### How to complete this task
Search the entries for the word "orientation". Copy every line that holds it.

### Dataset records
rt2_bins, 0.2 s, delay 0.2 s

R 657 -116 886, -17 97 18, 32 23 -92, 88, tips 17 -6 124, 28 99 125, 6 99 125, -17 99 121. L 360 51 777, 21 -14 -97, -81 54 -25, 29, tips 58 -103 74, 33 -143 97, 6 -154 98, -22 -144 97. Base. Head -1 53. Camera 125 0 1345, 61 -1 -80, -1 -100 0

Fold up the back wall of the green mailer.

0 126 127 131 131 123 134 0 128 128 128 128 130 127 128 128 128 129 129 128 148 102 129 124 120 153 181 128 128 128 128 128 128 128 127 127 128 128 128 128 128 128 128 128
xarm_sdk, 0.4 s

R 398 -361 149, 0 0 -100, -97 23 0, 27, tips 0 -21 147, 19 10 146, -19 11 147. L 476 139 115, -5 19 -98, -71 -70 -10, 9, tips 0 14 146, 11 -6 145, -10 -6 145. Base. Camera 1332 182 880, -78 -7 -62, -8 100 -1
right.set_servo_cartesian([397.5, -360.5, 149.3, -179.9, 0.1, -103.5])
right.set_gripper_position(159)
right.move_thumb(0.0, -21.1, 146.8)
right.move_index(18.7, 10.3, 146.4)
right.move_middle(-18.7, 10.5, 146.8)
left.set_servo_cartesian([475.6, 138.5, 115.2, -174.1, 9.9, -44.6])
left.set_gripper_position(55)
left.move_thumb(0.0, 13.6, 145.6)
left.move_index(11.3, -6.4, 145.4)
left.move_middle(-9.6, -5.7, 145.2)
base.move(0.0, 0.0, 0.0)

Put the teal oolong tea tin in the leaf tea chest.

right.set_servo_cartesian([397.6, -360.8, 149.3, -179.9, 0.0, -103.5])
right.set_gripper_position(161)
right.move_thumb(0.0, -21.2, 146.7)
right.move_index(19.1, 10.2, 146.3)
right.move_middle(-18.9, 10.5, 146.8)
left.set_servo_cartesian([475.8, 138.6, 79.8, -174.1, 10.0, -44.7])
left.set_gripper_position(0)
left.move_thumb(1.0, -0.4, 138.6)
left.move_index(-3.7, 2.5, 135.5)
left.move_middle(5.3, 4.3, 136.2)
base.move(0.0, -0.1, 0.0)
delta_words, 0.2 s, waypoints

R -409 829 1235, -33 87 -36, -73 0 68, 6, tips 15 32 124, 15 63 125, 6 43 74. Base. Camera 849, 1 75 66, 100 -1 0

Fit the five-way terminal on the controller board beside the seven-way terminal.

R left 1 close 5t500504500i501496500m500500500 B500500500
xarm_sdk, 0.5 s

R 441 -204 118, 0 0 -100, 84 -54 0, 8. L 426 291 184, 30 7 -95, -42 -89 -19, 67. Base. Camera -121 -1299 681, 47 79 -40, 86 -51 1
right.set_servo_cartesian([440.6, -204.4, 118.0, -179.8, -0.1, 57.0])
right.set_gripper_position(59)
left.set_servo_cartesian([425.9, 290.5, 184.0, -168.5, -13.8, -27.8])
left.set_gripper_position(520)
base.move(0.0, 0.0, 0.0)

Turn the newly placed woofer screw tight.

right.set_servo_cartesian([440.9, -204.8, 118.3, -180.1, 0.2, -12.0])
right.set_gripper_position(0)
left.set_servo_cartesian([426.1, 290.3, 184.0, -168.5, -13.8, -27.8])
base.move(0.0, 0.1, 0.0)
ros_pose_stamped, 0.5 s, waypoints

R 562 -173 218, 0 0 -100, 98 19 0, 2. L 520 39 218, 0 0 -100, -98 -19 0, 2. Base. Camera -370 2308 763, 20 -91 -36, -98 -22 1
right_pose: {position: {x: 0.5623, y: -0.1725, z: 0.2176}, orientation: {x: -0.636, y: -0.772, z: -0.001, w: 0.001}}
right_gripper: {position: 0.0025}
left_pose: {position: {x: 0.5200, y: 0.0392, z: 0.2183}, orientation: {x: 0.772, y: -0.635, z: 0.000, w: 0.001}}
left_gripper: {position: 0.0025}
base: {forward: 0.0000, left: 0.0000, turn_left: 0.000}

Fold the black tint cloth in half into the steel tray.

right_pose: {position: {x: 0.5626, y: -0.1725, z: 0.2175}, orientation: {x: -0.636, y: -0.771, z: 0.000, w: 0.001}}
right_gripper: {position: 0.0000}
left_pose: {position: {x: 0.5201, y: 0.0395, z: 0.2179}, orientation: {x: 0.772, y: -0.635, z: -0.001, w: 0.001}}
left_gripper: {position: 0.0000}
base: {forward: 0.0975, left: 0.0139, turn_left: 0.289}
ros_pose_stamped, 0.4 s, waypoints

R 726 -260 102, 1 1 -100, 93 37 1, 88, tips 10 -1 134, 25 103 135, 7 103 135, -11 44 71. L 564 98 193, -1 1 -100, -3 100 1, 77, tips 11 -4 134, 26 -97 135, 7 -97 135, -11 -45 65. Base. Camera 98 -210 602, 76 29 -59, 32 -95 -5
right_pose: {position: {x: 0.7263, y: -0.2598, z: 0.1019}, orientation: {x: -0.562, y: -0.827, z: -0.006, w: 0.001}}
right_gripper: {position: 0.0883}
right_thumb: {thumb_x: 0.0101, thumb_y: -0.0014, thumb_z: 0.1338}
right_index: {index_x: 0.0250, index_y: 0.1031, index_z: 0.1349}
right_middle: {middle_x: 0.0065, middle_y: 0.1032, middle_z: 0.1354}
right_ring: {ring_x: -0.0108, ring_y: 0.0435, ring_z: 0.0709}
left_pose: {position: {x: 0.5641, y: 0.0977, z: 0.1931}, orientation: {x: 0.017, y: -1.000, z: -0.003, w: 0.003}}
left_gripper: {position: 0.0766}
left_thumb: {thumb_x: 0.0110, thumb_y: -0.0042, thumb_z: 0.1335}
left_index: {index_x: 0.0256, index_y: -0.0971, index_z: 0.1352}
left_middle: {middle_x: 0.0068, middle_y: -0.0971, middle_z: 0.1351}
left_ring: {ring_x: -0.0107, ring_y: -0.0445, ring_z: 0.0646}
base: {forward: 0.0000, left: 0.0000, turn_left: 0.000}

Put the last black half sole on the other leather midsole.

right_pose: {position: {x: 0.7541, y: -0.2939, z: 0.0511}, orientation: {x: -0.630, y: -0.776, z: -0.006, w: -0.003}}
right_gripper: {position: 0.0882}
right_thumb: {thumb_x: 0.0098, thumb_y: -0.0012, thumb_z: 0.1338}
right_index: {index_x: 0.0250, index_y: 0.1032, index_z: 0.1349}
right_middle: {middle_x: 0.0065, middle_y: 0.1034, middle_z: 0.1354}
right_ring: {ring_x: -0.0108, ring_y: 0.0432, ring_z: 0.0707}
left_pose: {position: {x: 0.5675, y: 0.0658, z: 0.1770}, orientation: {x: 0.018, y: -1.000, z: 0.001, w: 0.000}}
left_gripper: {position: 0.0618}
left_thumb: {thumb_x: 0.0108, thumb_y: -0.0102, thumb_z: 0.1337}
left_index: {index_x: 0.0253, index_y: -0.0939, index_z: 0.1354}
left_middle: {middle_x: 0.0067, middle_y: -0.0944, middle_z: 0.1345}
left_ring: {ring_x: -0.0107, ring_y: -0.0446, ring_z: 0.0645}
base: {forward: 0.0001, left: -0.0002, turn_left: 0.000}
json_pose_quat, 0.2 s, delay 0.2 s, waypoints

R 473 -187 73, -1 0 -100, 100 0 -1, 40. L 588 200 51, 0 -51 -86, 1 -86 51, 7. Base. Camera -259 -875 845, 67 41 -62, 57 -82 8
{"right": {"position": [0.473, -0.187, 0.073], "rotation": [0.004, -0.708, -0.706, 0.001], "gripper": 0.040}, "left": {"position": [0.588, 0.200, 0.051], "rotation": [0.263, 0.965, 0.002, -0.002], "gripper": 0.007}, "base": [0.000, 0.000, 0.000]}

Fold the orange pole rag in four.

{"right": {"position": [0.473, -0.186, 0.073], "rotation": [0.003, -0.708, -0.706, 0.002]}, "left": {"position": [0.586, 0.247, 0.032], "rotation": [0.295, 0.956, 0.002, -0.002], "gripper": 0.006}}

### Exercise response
right_pose: {position: {x: 0.5623, y: -0.1725, z: 0.2176}, orientation: {x: -0.636, y: -0.772, z: -0.001, w: 0.001}}
left_pose: {position: {x: 0.5200, y: 0.0392, z: 0.2183}, orientation: {x: 0.772, y: -0.635, z: 0.000, w: 0.001}}
right_pose: {position: {x: 0.5626, y: -0.1725, z: 0.2175}, orientation: {x: -0.636, y: -0.771, z: 0.000, w: 0.001}}
left_pose: {position: {x: 0.5201, y: 0.0395, z: 0.2179}, orientation: {x: 0.772, y: -0.635, z: -0.001, w: 0.001}}
right_pose: {position: {x: 0.7263, y: -0.2598, z: 0.1019}, orientation: {x: -0.562, y: -0.827, z: -0.006, w: 0.001}}
left_pose: {position: {x: 0.5641, y: 0.0977, z: 0.1931}, orientation: {x: 0.017, y: -1.000, z: -0.003, w: 0.003}}
right_pose: {position: {x: 0.7541, y: -0.2939, z: 0.0511}, orientation: {x: -0.630, y: -0.776, z: -0.006, w: -0.003}}
left_pose: {position: {x: 0.5675, y: 0.0658, z: 0.1770}, orientation: {x: 0.018, y: -1.000, z: 0.001, w: 0.000}}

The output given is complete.